La classe, parlons-en. Finkielkraut défend bec et ongles, depuis toujours, l’Ecole de la République : voir Enseigner les Lettres aujourd’hui (2003), Entretiens sur la laïcité (2006) ou la Querelle de l’école (2009). J’en parle d’autant plus à l’aise que je crois bien qu’il ne me cite pas une fois : nous ne jouons pas dans la même cour, ni sur le même ton.
Et puis j’aime le sang, moi.
Reste son singulier regard sur le monde actuel.
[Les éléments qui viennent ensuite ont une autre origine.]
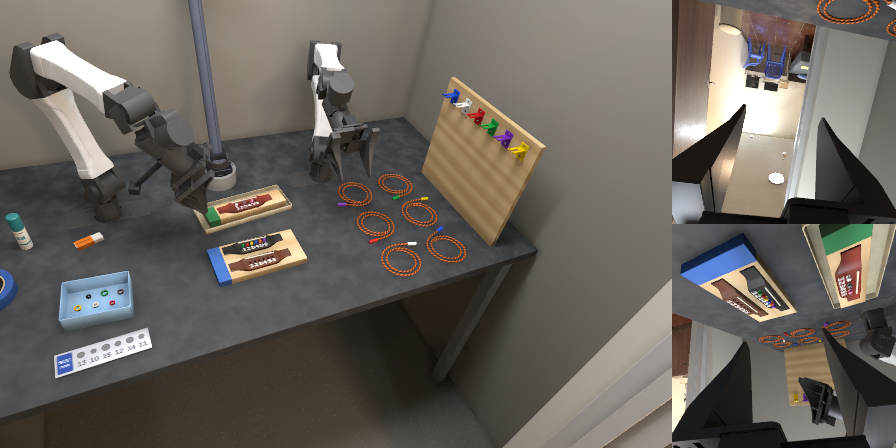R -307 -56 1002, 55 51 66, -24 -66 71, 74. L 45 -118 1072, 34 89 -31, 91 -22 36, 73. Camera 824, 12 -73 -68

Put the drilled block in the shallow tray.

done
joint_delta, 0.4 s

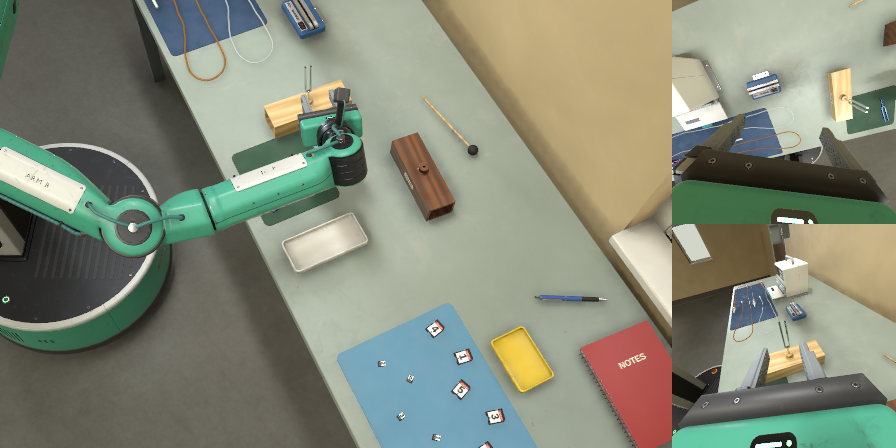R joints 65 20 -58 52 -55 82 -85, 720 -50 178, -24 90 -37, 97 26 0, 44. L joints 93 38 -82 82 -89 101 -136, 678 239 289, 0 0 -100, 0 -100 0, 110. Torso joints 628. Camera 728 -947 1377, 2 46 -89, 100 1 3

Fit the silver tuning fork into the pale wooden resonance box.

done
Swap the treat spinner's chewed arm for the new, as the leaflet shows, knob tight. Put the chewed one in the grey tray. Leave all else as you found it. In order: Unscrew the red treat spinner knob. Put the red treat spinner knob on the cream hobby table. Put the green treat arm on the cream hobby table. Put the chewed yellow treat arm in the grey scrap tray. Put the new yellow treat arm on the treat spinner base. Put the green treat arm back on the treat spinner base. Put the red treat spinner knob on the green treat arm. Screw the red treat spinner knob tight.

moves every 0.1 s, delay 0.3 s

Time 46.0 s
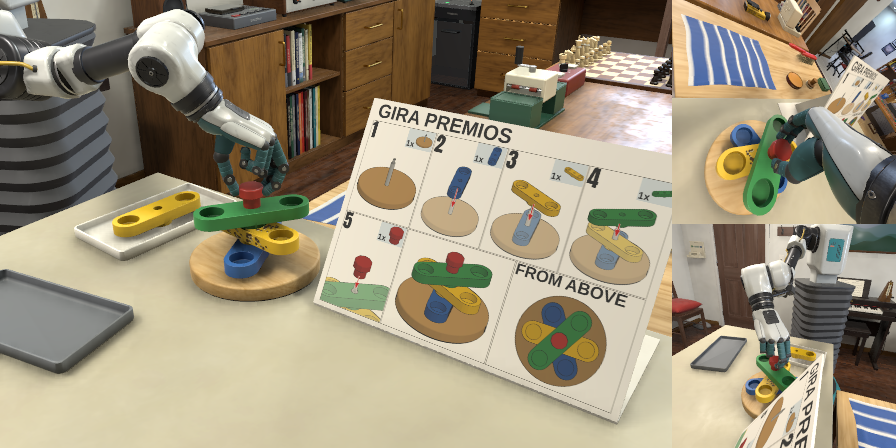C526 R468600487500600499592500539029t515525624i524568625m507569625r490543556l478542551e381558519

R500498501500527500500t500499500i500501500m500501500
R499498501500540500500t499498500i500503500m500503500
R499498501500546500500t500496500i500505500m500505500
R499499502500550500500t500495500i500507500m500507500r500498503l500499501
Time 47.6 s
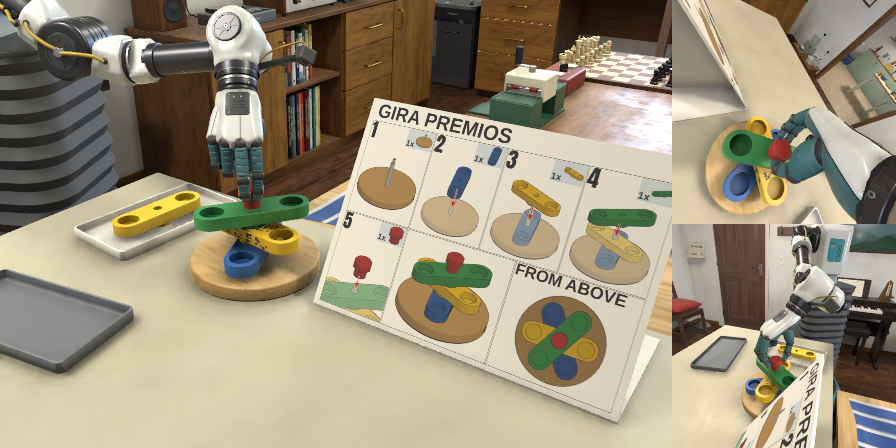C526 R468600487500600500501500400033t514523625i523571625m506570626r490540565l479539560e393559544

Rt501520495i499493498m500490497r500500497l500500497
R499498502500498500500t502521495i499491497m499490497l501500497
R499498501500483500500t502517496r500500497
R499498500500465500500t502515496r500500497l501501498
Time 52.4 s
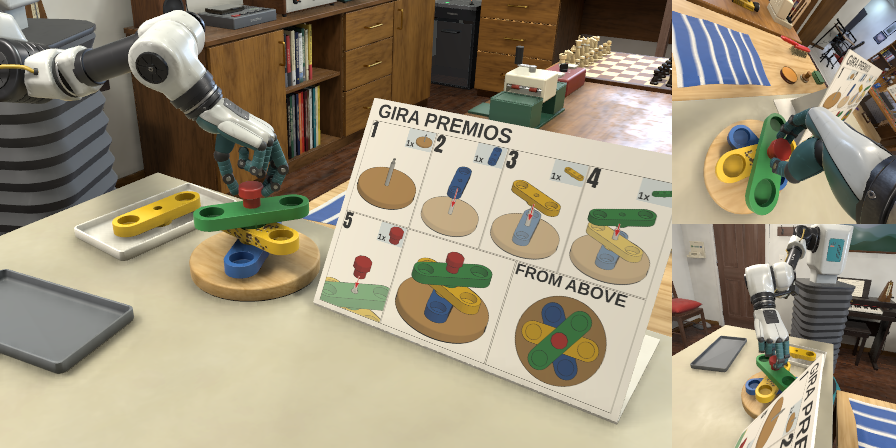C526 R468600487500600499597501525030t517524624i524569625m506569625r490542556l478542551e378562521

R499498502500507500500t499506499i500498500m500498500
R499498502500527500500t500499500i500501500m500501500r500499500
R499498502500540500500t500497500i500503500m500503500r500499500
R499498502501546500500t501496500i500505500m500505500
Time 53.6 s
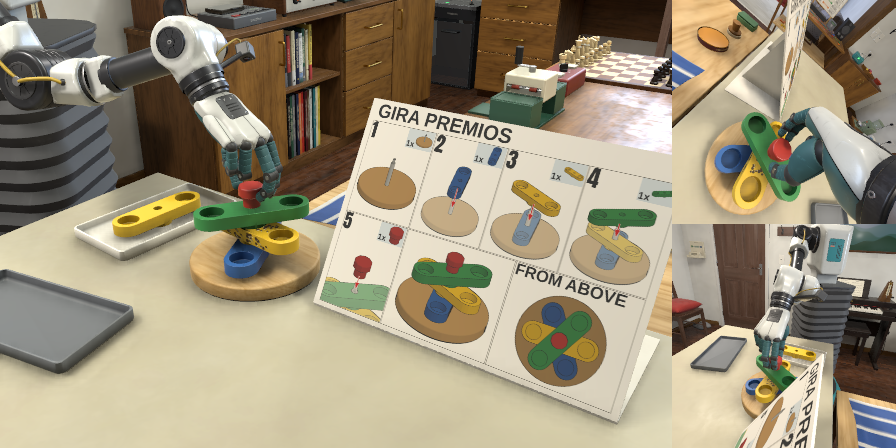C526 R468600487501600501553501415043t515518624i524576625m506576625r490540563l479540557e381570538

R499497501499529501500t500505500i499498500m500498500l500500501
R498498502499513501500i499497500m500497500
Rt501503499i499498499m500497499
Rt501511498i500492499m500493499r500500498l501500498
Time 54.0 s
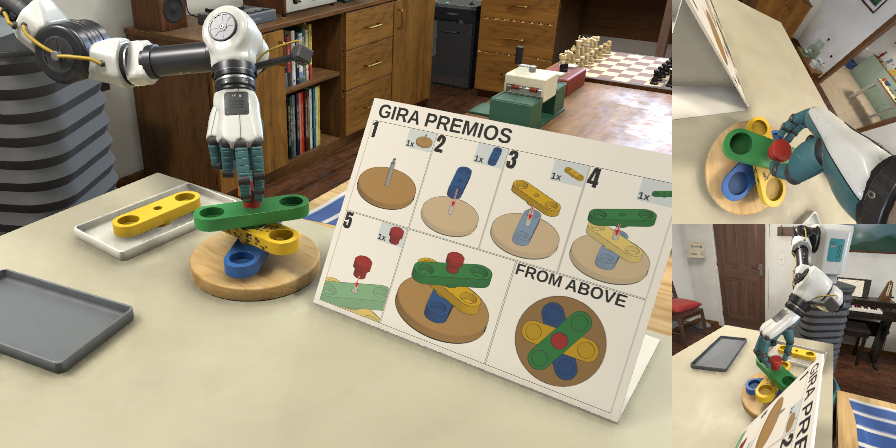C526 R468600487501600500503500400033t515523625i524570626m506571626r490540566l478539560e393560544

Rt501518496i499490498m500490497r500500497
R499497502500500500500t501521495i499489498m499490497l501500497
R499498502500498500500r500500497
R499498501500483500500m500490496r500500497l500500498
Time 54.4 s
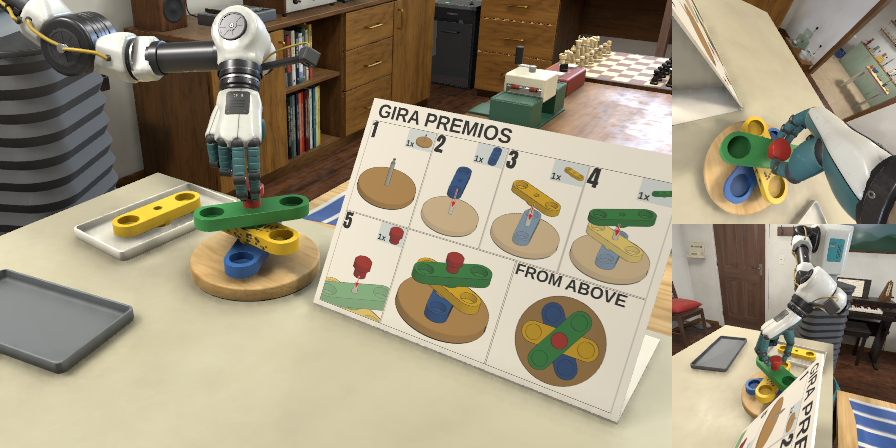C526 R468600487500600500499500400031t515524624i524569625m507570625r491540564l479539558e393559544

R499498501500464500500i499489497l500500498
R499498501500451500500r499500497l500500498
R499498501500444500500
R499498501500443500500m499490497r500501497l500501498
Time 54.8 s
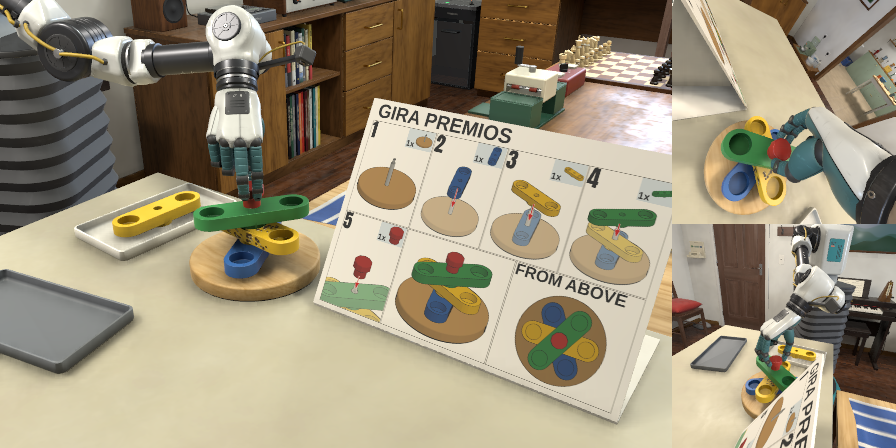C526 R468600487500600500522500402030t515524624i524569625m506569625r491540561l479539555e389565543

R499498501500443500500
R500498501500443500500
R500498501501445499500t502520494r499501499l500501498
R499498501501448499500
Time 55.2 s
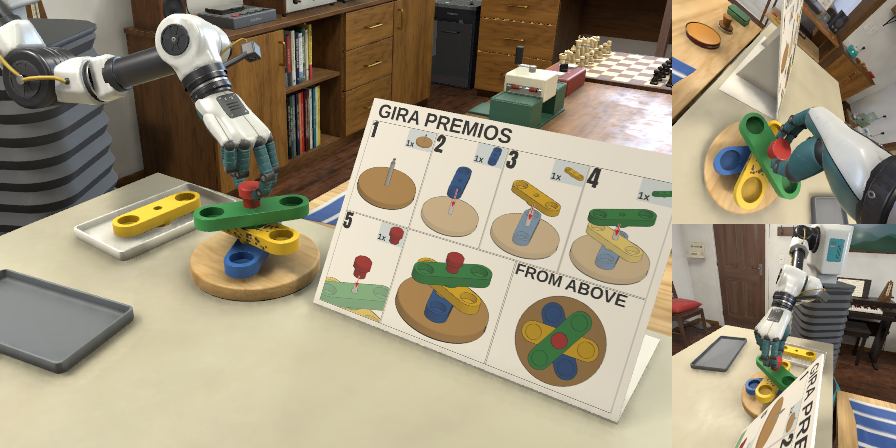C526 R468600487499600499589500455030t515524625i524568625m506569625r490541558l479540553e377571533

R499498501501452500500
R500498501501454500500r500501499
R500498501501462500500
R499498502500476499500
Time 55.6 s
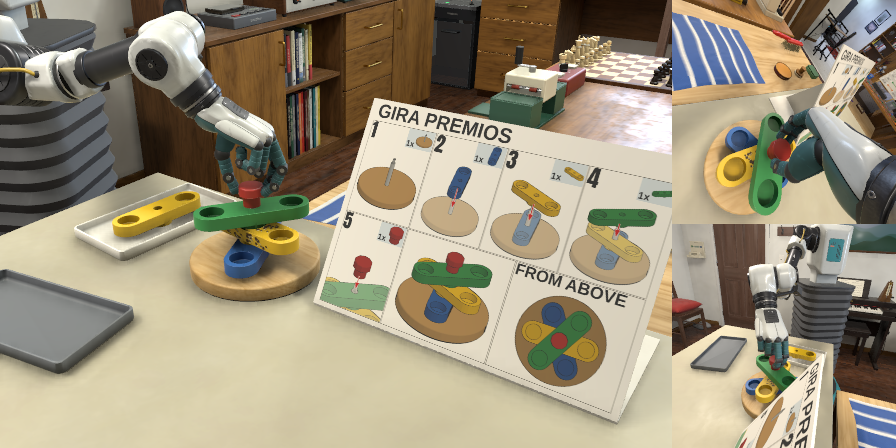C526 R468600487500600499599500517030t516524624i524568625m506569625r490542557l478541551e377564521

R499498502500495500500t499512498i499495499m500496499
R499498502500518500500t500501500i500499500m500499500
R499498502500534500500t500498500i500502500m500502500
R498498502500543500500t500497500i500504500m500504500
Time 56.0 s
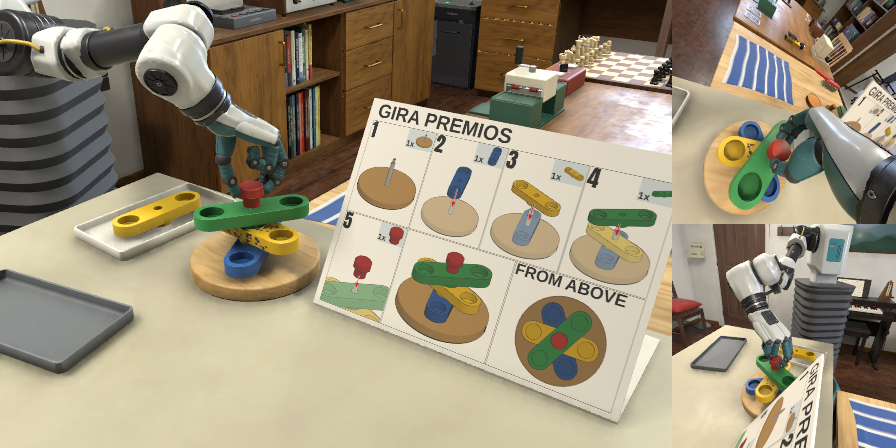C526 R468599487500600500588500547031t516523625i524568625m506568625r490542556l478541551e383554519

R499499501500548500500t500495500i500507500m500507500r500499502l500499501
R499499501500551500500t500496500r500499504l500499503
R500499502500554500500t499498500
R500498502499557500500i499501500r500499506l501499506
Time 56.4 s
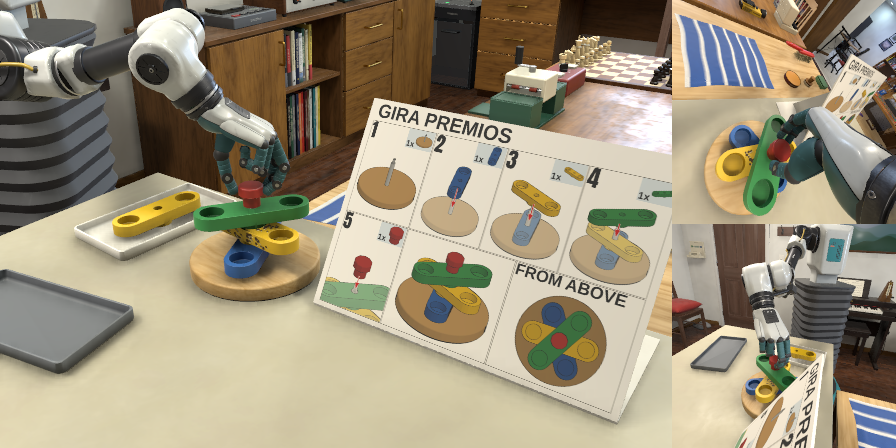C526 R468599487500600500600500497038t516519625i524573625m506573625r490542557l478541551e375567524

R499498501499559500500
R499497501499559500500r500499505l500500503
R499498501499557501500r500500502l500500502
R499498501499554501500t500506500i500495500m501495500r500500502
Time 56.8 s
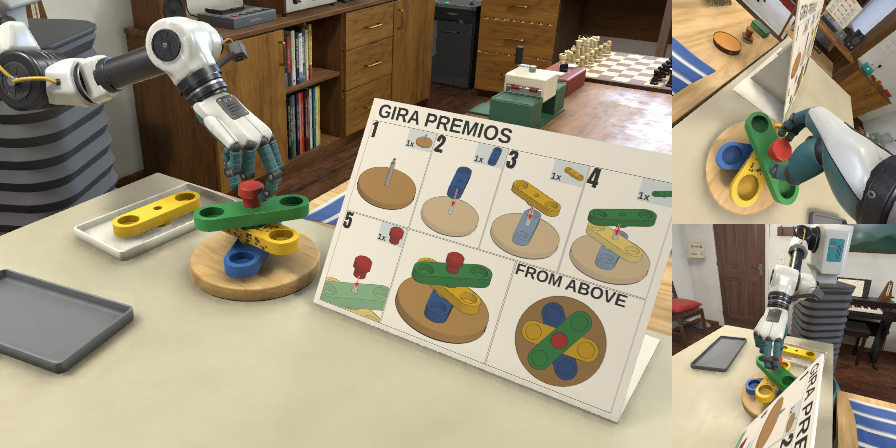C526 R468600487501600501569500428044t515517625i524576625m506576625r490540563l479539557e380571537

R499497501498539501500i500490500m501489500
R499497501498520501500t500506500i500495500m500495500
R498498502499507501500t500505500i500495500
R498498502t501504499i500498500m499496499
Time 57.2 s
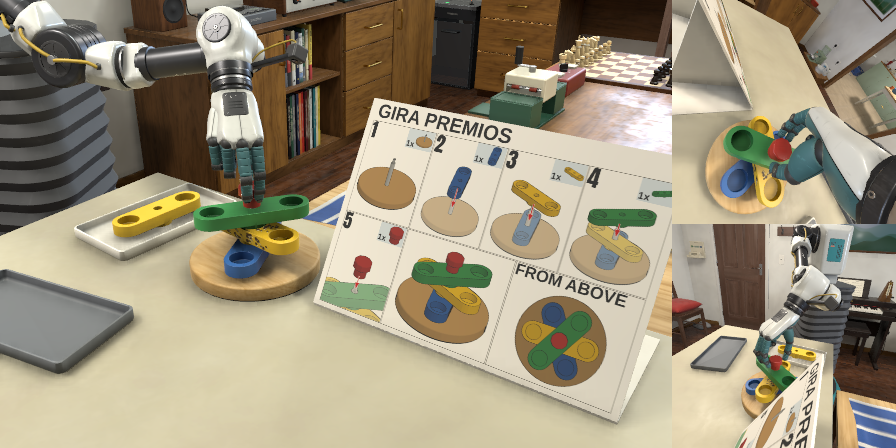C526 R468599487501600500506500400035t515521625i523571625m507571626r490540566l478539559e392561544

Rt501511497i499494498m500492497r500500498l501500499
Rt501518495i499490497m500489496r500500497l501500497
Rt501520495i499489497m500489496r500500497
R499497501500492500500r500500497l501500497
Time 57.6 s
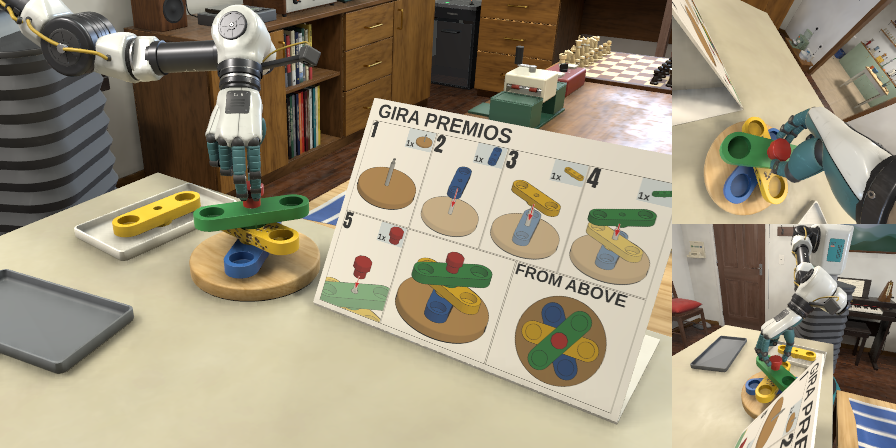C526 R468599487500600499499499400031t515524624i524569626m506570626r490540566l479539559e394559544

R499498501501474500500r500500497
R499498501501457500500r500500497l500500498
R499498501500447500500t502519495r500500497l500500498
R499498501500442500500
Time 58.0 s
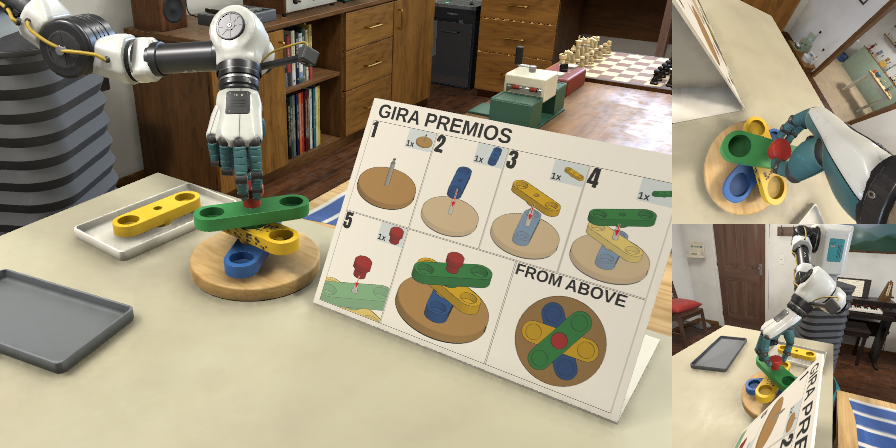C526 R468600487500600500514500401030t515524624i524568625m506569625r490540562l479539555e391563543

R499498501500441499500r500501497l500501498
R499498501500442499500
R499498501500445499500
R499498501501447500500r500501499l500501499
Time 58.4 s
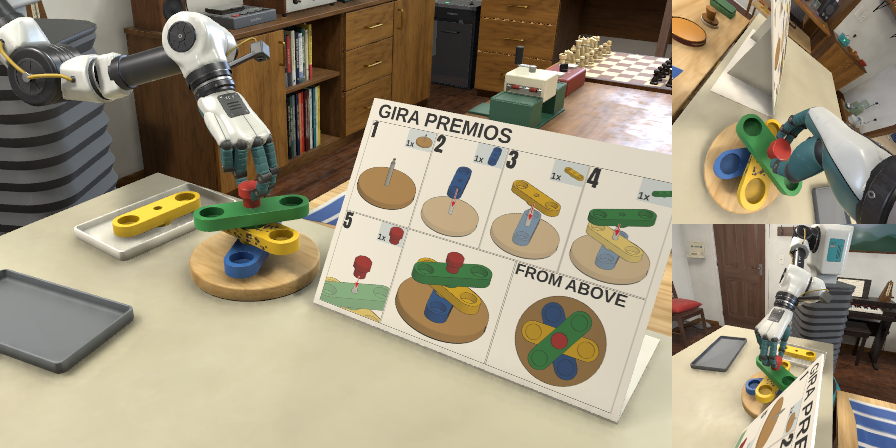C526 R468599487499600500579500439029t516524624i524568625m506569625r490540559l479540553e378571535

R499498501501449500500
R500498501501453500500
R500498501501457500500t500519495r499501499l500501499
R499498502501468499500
De la Défaite de la pensée (1987) à l’Identité malheureuse, en passant par Nous autres, modernes (2005), il a eu à cœur de pourfendre cette pensée unique qui par définition n’est pas une pensée du tout : celui qui pense pour de bon est toujours « ondoyant et divers », comme disait Montaigne.
C’est là que ses contempteurs ont cru trouver un angle d’attaque. L’absence de conformisme, depuis quelques années, est devenue impardonnable. Et le conformisme réside essentiellement dans les mots — pas dans la pensée, parce que justement il ne pense pas. Utilisez « race », « culture », « civilisation » ou « identité », et vous voilà identifié comme semi-nazi ou post-sarkozyste — les deux termes se valant dans le cerveau étroit des chroniqueurs du Monde (http://www.lemonde.fr/livres/article/2013/10/23/alain-finkielkraut-une-deroute-francaise_3501717_3260.html).
Ce qui permet à Aude Ancelin, qui pourtant devrait lécher les pieds d’un homme qui lui a permis d’exister médiatiquement (il a bien voulu consentir à ce qu’elle serve de trait d’union, dans la Conversation — 2010 — entre lui et Alain Badiou, qui est à la philosophie ce que les trains blindés étaient à Trotsky), de glaner un point Godwin dès la première phrase de l’article immonde, suintant de jalousie basse et de conformisme visqueux, qu’elle consacre à Finkielkraut ce vendredi dans Marianne. Elle croit bon d’y opposer la pensée réactionnaire (forcément réactionnaire) du nouvel Académicien à celle de ce phare de la pensée qu’est Pierre Nora, qui à l’insu de son plein gré joue de plus en plus les idiots utiles du pan-islamisme.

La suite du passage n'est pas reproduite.